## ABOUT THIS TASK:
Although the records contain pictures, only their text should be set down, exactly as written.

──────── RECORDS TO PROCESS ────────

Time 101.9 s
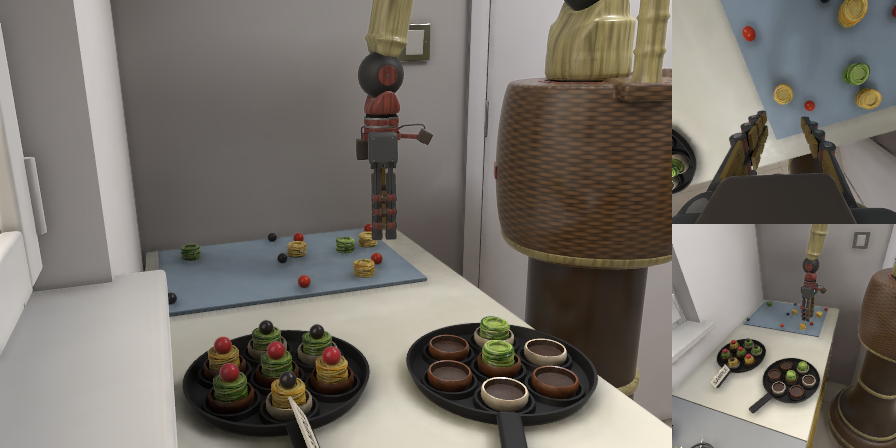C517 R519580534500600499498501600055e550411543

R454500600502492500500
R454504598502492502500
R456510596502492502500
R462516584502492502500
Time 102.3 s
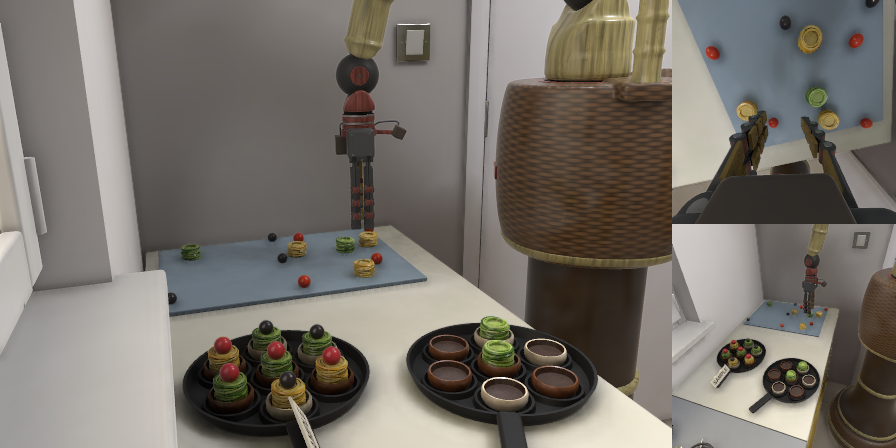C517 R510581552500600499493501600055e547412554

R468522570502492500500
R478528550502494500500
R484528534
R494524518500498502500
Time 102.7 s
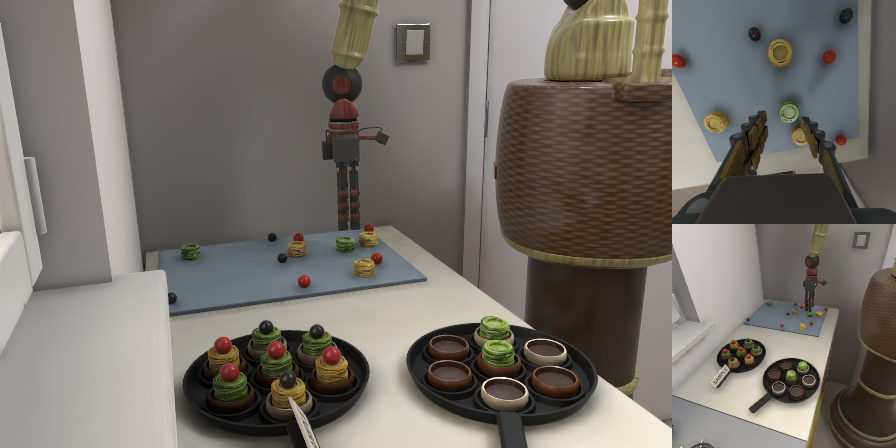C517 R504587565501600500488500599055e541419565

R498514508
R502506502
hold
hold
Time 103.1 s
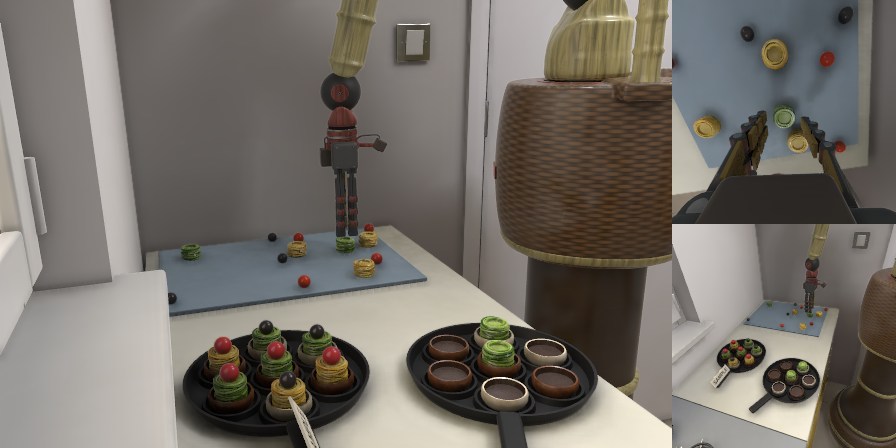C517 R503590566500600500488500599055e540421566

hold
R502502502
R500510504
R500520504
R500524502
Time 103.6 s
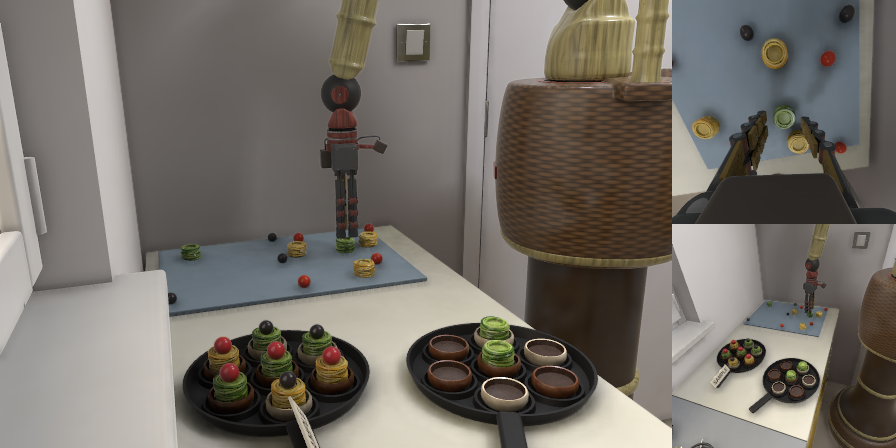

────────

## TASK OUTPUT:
Time 101.9 s
C517 R519580534500600499498501600055e550411543

R454500600502492500500
R454504598502492502500
R456510596502492502500
R462516584502492502500
Time 102.3 s
C517 R510581552500600499493501600055e547412554

R468522570502492500500
R478528550502494500500
R484528534
R494524518500498502500
Time 102.7 s
C517 R504587565501600500488500599055e541419565

R498514508
R502506502
hold
hold
Time 103.1 s
C517 R503590566500600500488500599055e540421566

hold
R502502502
R500510504
R500520504
R500524502
Time 103.6 s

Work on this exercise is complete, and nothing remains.